L'Explication Prémisse
Un contrat devient « caduc » (c’est‑à‑dire qu’il cesse de produire des effets) si un élément essentiel sur lequel il reposait disparaît. Quand plusieurs contrats servent à réaliser une même opération globale, la disparition d’un des contrats peut rendre caducs : (a) les contrats devenus matériellement impossibles à exécuter et (b) ceux pour lesquels le contrat disparu était la raison déterminante qui avait poussé une partie à consentir. Cette caducité ne joue cependant que si la personne contre laquelle on invoque la caducité connaissait, au moment où elle a accepté, l’existence de l’opération d’ensemble.
Vous achetez un bateau et, séparément, vous louez une place de port parce que la possibilité d’accoster est essentielle à votre achat. Si la location de la place de port tombe et qu’il est désormais impossible d’utiliser le bateau comme prévu, le contrat de vente et/ou la réservation du port peuvent devenir caducs : notamment si vous aviez acheté le bateau surtout pour cette place et si le propriétaire de la place savait, lors de la conclusion, que les deux contrats faisaient partie d’une même opération (achat + place).
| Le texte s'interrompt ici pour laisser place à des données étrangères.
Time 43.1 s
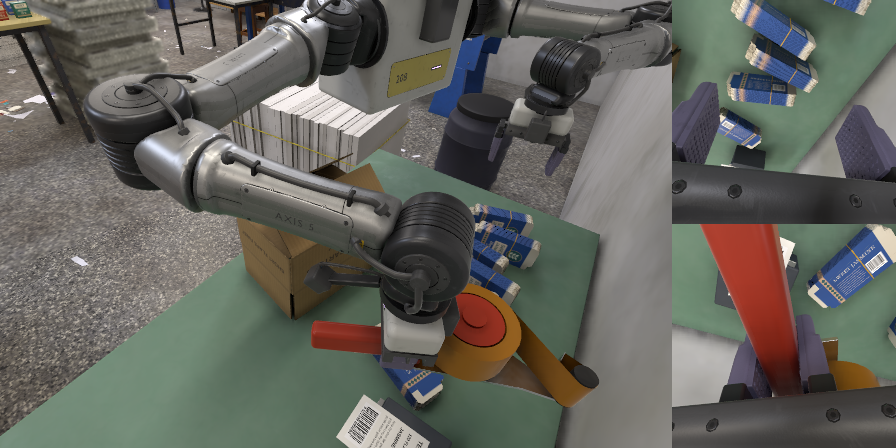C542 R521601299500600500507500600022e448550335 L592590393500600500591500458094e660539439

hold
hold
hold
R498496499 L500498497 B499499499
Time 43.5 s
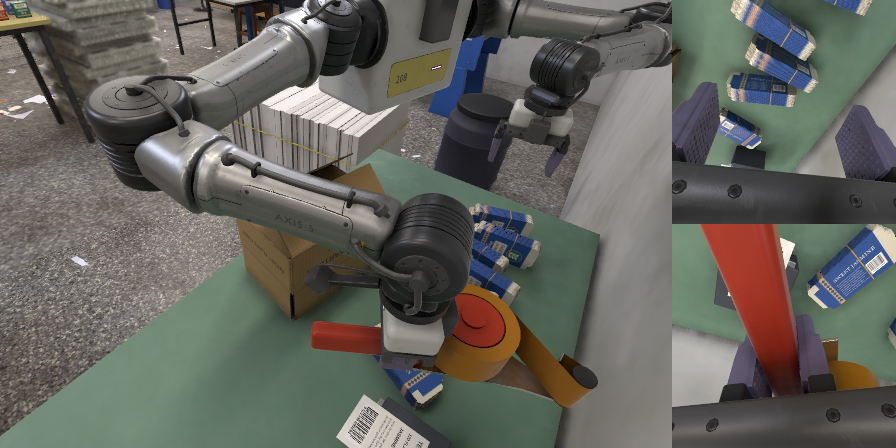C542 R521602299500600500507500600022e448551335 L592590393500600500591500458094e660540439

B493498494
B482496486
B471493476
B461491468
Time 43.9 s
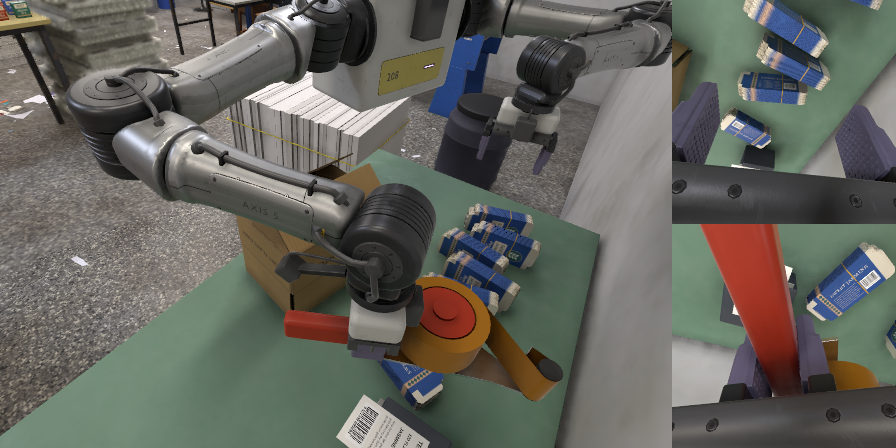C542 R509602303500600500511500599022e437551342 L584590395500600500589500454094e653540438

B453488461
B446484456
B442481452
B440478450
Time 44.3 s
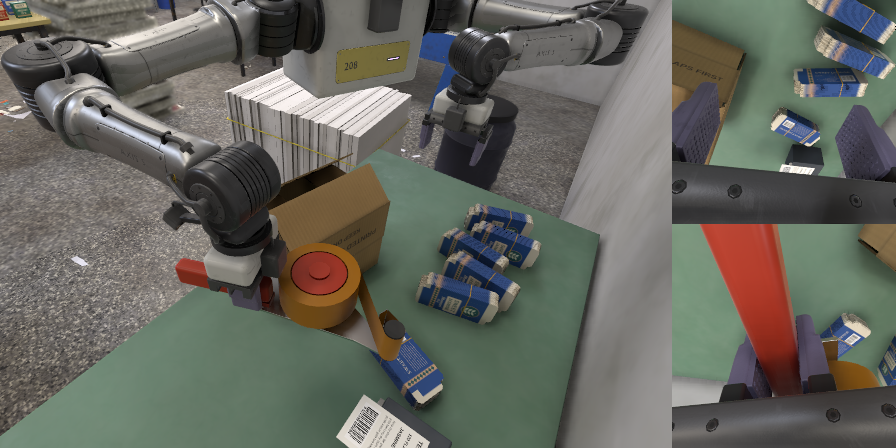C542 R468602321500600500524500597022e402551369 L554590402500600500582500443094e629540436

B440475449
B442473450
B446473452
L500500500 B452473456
En revanche, si le propriétaire de la place ignorait que la place était déterminante pour votre achat, vous ne pourrez pas invoquer la caducité contre lui.
- La caducité intervient quand un élément essentiel du contrat disparaît.
- S’applique aussi aux ensembles de contrats destinés à une même opération globale.
- Sont caducs : les contrats dont l’exécution devient matériellement impossible et ceux pour lesquels le contrat disparu était une condition déterminante du consentement d’une partie.
- Exigence de connaissance : la caducité ne peut être invoquée que si le cocontractant connaissait l’existence de l’opération d’ensemble au moment où il a consenti.
- La caducité est distincte de l’inexécution fautive ou de la résolution : elle résulte de la disparition d’un élément essentiel, pas nécessairement d’une faute.